I still feel like the answers to this dilemma is fairly easy, while the logististics may not be: the only one suggestion that i have a definite NO to is to lower the bankings, they've been racing on it since Lee won the 1st race, no need to change it. my suggestions are these: #1. make the cars HEAVIER, say 500-600 lbs. you never saw the cars(w/o restrictor plates) get airborne in the 70's simlpy by spinning on their own, they had to hit something or dig into the infield grass before the barrel-rolls would happen. the aerial flights did not start happening until the switch to smaller, LIGHTER cars, i.e. Cale Yarborough & Bobby Allison, I can remember '81 Daytona practice and Connie Saylor slid backwards off 2 and launched like an airplane at take-off. He did not hit anything, it caught air all on its own. heavier cars would be less apt for the space race #2 A little more wheelbase may make handling a bit more forgiving #3 Make these cars DIRTY, DIRTY, DIRTY... and all the sudden HEY, I can slingshot on my own!! ..................................................................................................................................................... now heavier cars would call for goodyear to make stouter tire technology, teams would have to come up w/ more heavy-duty suspensions, and wholesale body conversions would be needed, but didn't that already happen every 3-4 years? as i said before, the heavier, longer 70's cars raced w/o plates with no need for an air-traffic controller. great post, Bumpertag
Sounds good, but I don't think the speed was over 195 except at the end of the straights. NASCAR needs to find a way to make the drivers lift. The track, or the cars, must not allow "Foot on the floor" racing. If a rules change alone can do that, I'm all for it. Looking at the technology today and the dependence on aero grip, I don't see an easy answer. Heavy cars will help some, dirty cars may help a little more, but I can't see that fixing the issue of bad races and flying cars.In my mind, Daytona and Talladega are some of the worst racing on the schedule today. I know, I'm probablly the only one that feels that way, but I'd rather help my wife do housework that watch those races. 1 big cluster of cars, 3 and 4 wide. No room to pass, follow the leader and hope your line moves. That ain't racing... not like I remember.

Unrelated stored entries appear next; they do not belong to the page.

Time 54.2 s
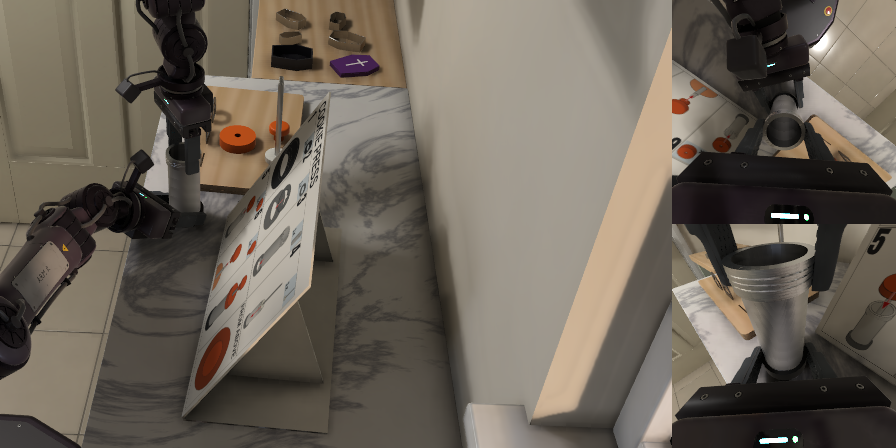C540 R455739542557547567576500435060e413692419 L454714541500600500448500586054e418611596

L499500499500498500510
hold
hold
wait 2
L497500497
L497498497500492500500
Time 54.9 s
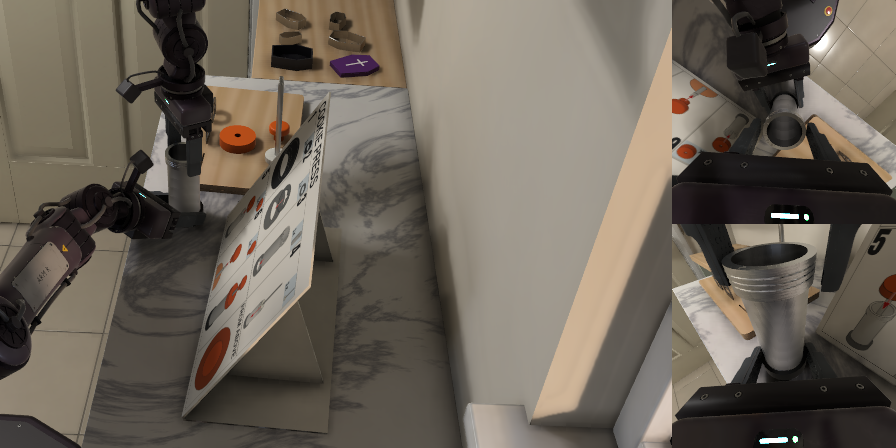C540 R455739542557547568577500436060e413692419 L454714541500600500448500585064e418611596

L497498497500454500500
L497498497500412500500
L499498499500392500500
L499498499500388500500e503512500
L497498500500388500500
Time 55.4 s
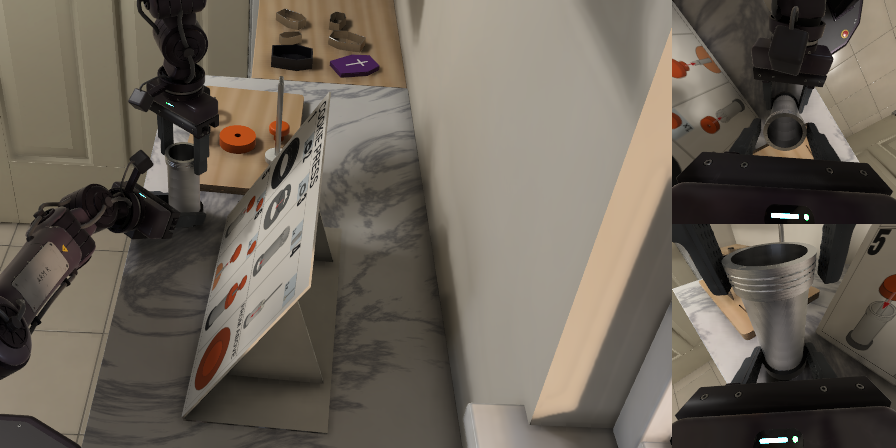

yeah, i'm not a fan of having to have help to pass. cutting bankings down may swing the racing 180 degrees the other way, ala california, vegas, and other tracks where the cars are too aero-dependent, then the racing goes something like this..." jimmy johnson comes past the stripe to complete lap 100, he's led every lap so far in this caution-free event, pause...1,2,3,4,5sec... here comes 2nd place kyle busch who can't seem to make any ground, repeat intervals for rest of top 10." I dunno, there's definitely no cure-all in sight, i would suggest a variable track style season that would include one race at traditional tracks, and race @ different venues different seasons, like more road courses or tracks that cup hasn't run on yet or some like the Rock and N. Wilkesboro, that were discarded. whatever the solution is, I don't want to see another Vegas, Kansas, or Chicagoland cookie-cutter track, those are the races where I clean the house or watch something more exciting like a croquet match or chess tournament. anyway, keep 'em comin', Bump!!